The gift was just the latest turning point for the building on 16th Avenue S., which has already been reinvented several times over — and was completely redesigned and rebuilt in 2013 after it was struck by lightning and burned to the ground.
While it dates back to 1886, Walker Church's first big reinvention came in the late 1960s, after its congregation collapsed during years of shifting demographics and flight to the suburbs.
The new pastor, Rev. Bryan Peterson, had a radical vision to open the building up to the neighborhood, offering space to incubate burgeoning creative and activist groups, from the first incarnations of In the Heart of the Beast Puppet and Mask Theatre and KFAI "Fresh Air" radio to the south Minneapolis chapter of the Black Panthers and a gay and lesbian theater troupe called Out and About.
When a Minneapolis Tribune reporter visited in 1979, he described the church as "eternally bustling."
There's "a labyrinth of stairways, hallways and cubbyholes, with little offices tucked behind the altar and built into the sanctuary balcony. There is a radio station in the attic, a puppet troupe in the basement and a whole lot of enthusiastic volunteers sandwiched in between," he wrote.
Peterson died at 51 in 1986, and the church had ups and downs in the following decades. But it was able to again forge community partnerships in the 1990s and early 2000s.
Power in people
New City's pastor hopes to continue and adapt Walker's legacy.

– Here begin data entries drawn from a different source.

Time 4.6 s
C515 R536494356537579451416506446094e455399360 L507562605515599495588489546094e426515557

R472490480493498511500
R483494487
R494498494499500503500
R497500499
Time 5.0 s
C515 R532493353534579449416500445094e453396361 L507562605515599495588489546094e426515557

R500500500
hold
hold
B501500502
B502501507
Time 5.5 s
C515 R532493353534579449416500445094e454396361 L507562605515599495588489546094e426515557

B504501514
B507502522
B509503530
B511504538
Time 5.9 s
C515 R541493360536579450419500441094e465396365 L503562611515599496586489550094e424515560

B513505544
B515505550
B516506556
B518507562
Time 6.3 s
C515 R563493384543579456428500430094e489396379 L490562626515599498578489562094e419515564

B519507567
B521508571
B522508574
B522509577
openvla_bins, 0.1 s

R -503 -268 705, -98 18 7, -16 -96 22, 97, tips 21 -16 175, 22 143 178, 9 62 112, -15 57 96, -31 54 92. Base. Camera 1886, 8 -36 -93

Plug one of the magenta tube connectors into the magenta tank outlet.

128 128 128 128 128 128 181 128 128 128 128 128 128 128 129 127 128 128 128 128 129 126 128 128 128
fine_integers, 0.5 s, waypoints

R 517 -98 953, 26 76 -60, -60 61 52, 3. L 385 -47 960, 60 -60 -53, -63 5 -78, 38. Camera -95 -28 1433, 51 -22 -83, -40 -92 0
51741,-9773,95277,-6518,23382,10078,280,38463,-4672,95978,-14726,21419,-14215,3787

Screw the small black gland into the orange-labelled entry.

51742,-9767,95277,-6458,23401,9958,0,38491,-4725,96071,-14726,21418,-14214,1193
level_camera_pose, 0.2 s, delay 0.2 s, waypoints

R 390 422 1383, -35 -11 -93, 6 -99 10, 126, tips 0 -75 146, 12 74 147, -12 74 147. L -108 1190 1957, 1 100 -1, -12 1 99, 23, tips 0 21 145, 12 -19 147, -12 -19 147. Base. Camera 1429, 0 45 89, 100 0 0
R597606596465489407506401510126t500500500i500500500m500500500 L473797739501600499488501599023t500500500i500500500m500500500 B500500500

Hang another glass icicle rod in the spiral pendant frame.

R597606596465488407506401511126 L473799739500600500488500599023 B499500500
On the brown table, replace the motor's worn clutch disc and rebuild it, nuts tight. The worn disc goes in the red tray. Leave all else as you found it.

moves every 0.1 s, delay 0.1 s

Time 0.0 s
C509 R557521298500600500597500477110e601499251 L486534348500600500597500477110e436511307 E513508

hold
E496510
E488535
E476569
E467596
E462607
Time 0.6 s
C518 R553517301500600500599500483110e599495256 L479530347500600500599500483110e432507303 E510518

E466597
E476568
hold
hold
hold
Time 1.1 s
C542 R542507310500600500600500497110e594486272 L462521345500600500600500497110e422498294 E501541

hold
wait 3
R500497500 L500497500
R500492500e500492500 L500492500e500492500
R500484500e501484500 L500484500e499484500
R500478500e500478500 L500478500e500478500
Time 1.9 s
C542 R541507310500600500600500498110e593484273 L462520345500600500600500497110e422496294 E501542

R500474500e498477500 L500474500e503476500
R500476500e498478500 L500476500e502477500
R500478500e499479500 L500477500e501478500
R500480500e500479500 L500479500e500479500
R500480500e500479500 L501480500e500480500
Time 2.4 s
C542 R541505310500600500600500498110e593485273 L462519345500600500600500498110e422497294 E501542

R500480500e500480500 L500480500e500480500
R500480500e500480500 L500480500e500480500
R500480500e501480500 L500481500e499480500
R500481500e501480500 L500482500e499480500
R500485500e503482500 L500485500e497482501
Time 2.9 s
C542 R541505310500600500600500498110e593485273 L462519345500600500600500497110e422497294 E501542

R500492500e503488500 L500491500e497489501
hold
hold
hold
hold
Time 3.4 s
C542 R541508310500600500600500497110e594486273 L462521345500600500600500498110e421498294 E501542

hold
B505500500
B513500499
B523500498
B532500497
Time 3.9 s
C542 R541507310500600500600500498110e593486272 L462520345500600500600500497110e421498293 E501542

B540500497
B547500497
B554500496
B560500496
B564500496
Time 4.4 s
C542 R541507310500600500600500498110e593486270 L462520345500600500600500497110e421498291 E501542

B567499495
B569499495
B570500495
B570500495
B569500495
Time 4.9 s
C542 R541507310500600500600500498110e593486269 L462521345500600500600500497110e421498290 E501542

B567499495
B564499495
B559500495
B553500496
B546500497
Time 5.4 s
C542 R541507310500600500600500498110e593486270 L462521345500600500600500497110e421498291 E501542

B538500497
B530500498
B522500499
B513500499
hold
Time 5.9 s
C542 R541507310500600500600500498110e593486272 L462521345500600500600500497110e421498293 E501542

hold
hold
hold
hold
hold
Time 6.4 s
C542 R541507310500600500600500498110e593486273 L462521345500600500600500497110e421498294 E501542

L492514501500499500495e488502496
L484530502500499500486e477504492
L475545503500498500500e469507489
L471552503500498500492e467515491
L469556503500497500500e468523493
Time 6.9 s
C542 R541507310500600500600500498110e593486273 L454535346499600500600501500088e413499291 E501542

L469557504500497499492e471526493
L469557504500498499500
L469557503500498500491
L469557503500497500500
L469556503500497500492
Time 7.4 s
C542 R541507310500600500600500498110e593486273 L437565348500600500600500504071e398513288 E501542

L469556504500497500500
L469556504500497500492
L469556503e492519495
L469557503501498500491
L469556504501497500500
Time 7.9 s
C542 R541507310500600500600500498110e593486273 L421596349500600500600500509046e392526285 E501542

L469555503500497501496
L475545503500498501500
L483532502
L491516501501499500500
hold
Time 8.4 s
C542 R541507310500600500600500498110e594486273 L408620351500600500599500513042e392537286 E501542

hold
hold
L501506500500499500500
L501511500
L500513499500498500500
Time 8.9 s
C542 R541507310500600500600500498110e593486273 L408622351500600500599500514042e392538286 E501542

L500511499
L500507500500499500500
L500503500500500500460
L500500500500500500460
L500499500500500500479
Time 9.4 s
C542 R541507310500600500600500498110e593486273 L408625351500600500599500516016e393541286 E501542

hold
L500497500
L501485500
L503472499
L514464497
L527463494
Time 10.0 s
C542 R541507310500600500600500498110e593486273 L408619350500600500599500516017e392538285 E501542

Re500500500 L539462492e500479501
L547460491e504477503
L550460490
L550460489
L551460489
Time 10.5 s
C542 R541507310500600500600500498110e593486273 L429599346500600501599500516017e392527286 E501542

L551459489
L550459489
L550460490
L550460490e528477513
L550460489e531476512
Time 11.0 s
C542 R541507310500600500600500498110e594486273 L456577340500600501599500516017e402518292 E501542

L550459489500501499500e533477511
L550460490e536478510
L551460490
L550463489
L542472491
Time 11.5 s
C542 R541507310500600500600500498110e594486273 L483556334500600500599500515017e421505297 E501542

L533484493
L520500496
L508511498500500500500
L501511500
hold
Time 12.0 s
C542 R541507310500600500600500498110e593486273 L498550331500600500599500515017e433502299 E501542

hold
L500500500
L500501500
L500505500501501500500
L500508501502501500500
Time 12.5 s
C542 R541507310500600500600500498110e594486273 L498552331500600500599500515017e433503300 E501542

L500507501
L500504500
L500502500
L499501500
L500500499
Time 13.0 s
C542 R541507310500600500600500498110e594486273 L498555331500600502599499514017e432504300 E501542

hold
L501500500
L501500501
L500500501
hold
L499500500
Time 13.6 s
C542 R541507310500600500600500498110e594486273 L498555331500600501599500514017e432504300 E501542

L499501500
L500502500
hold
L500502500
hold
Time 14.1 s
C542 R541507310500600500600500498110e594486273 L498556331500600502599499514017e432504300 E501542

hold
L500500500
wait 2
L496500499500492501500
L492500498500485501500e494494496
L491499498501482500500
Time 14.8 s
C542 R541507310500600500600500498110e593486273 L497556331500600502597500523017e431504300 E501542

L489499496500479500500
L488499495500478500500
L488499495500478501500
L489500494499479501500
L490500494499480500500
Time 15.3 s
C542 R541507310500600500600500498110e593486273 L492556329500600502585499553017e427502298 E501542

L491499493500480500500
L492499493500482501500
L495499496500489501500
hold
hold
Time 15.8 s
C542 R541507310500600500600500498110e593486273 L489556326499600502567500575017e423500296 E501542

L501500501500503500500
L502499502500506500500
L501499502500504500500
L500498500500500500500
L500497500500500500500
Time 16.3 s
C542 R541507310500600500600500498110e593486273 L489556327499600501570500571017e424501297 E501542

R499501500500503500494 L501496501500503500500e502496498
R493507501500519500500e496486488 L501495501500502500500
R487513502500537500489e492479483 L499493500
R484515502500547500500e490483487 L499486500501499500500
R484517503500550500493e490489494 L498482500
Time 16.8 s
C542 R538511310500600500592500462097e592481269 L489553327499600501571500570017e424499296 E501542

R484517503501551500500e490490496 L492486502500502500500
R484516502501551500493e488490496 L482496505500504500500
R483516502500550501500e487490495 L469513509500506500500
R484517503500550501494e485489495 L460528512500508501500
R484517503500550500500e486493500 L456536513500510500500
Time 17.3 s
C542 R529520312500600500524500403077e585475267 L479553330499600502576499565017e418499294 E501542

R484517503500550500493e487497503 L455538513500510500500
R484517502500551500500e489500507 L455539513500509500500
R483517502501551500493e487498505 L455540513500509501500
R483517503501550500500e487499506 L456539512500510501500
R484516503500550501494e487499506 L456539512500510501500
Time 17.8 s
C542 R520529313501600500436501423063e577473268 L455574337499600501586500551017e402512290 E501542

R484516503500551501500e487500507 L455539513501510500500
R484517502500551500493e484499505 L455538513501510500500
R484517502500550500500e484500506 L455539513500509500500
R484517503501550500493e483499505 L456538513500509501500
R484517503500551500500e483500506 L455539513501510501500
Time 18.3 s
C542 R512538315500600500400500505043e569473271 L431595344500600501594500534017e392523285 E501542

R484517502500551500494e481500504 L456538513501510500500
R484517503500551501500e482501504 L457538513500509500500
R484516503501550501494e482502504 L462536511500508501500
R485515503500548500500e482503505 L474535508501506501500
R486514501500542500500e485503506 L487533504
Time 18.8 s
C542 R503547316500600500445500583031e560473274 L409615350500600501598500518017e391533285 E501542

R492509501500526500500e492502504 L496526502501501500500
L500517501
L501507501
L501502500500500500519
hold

"What we learned from the uprisings [after George Floyd's murder] is that there's power in people having broad and deep networks with each other," Sit said. "So if the building can be a space where healers, activists, organizers, clergy, people of faith can all be convening together, it'll make our neighborhood more resilient to respond to whatever traumatic event comes down the pike."
Sit, who grew up in Eden Prairie, was 26 when he started New City in his living room in 2015. Within a few years, his church was renting space from Walker.
A "church planter" supported by the United Methodists, Sit took what he calls a prayer walk through every neighborhood in Minneapolis before deciding on a home.
"I was trying to see the neighborhood how God sees the neighborhood," he said. "So, as I'm walking down the street or looking at shops, looking at what neighborhoods have which kind of car and what bumper stickers, and that kind of thing, I just really felt compelled to be part of what's going on in Powderhorn, and in Phillips and Central" neighborhoods.
After the building burned down back in 2012, Walker Church asked the congregation — and neighborhood residents — what they wanted before the church raised funds to rebuild. The church has a sanctuary free from religious symbols so it can also host secular concerts and other events; accessible bathrooms; an elevator; a commercial-grade kitchen, and a large dining hall where free food is distributed weekly.
"As New City Church we are in many ways benefactors to that neighborhood listening, because now we're going to be running a building that is intentionally supposed to be useful to the folks who need it the most in the neighborhood," Sit said.
"This, in many ways, has been decades in the making. When they rebuilt, they had the foresight to create a building that would be useful for tomorrow's generation."